Furono giudicati insanabili, tra l’altro, asserendo che la struttura, trovandosi fuori dal contesto urbano, mancava di un requisito fondamentale per legge.

Nel 2018 la città di Chieti non si è spostata e nemmeno “Le Villette” ma con una procedura amministrativa faticata e spinta si è riusciti a revocare quella revoca del 2010.

Risultato: la struttura è stata nuovamente accreditata nonostante la stessa Regione abbia scritto nero su bianco che i posti letto (senza contare quelli de La VIllette) erano già troppi.

Eppure la struttura che oggi fa capo alla società Pierangeli-Petruzzi ha riottenuto di poter ricoverare pazienti pagati dal servizio sanitario nazionale aggiungendo altri posti letto, finiti poi dentro la riorganizzazione varata poche ore dopo dall’assessore Silvio Paolucci.

Ma da quando l’articolo è stato pubblicato da PrimaDaNoi.it, un paio di settimane fa, una parte dell’assessorato regionale è entrato in fibrillazione e si è iniziato a discutere e riflettere sul da farsi.

C’è stato chi ha continuato a sostenere che una “revoca della revoca” dell’accreditamento fosse legittima e chi ha faticato a trovare l’istituto nel codice di diritto amministrativo.

Il tutto è avvenuto attraverso più riunioni alle quali hanno partecipato il Comune, la clinica e la Regione  che ha basato la sua interpretazione su uno degli ultimi atti commissariali di agosto 2016, documento che risulta di difficile reperimento.

Atto che abbiamo chiesto anche ufficialmente ma dal Comune non è arrivata ancora alcuna risposta.

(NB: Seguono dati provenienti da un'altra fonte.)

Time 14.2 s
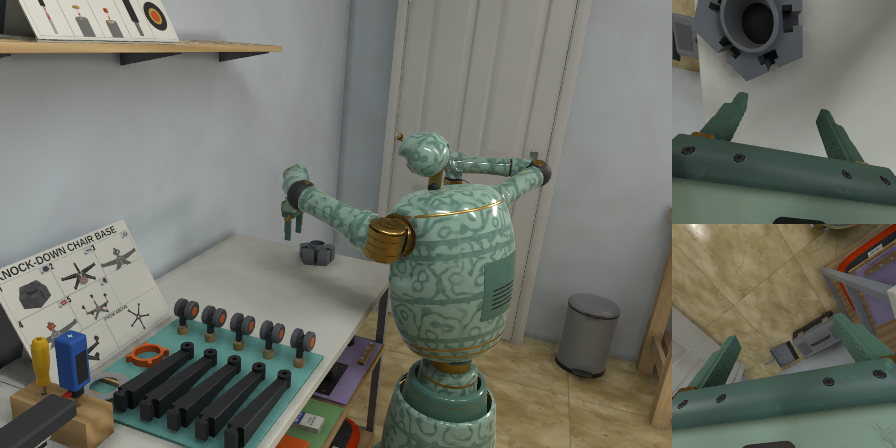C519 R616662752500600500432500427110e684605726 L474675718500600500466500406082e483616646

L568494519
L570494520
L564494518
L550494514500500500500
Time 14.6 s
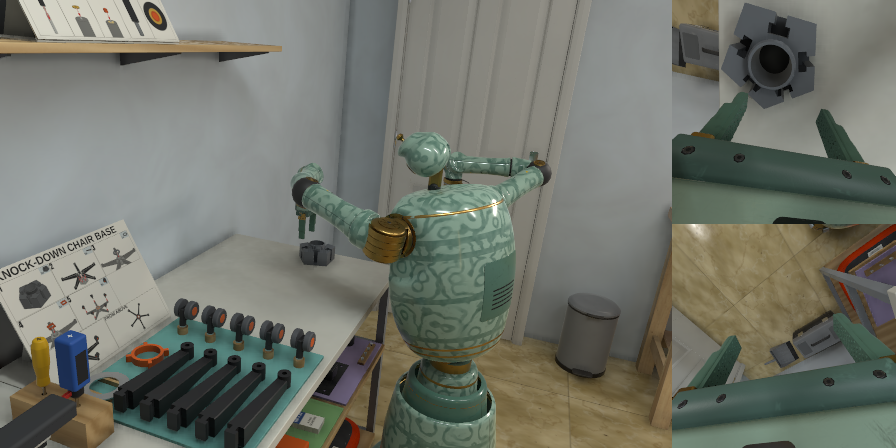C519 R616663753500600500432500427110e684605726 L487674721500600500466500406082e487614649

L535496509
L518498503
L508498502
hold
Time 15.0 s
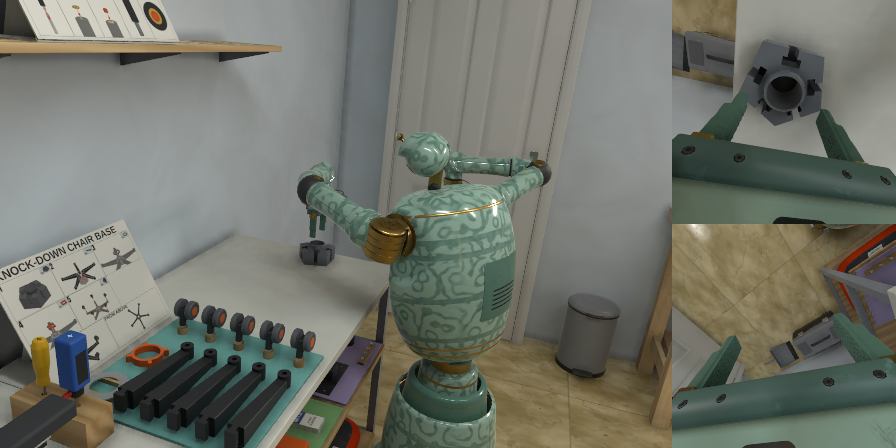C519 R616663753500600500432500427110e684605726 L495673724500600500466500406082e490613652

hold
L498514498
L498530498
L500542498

Il dirigente De Sanctis nelle riunioni si è detto favorevole proprio perchè il commissario ad acta D’Alfonso aveva emanato quella nota.

 

L’atmosfera che si respira in assessorato non è diversa da quella di sempre: si parla a mezza bocca, in molti hanno paura non si sa di quali ritorsioni da parte di chi, e pare che negli ultimi giorni siano corse anche telefonate con la proprietà de Le Villette che pare si sia risentita del “clamore” e delle relative reazioni.

Qualcuno giura che ci sia anche un recente carteggio che, nemmeno a dirlo, viene tenuto segreto e di cui non si vuole parlare.

Che cosa si dicono Paolucci (e chi per lui in assessorato) e la proprietà della struttura accreditata, per ora, non si sa.

Rimangono il totale silenzio sull’argomento da parte del mondo politico e alcune incongruenze nella procedura che ha dato il via libera all’accreditamento (senza però passare dalla giunta come sarebbe stato naturale).

Tutto nonostante i posti letto di psicoriabilitazione siano in esubero.

Per questo è difficile comprendere quale interesse pubblico vi sia dietro  tutta l’operazione.

Ecco che qualcuno allora ha proposto la revoca della revoca della revoca, in autotutela.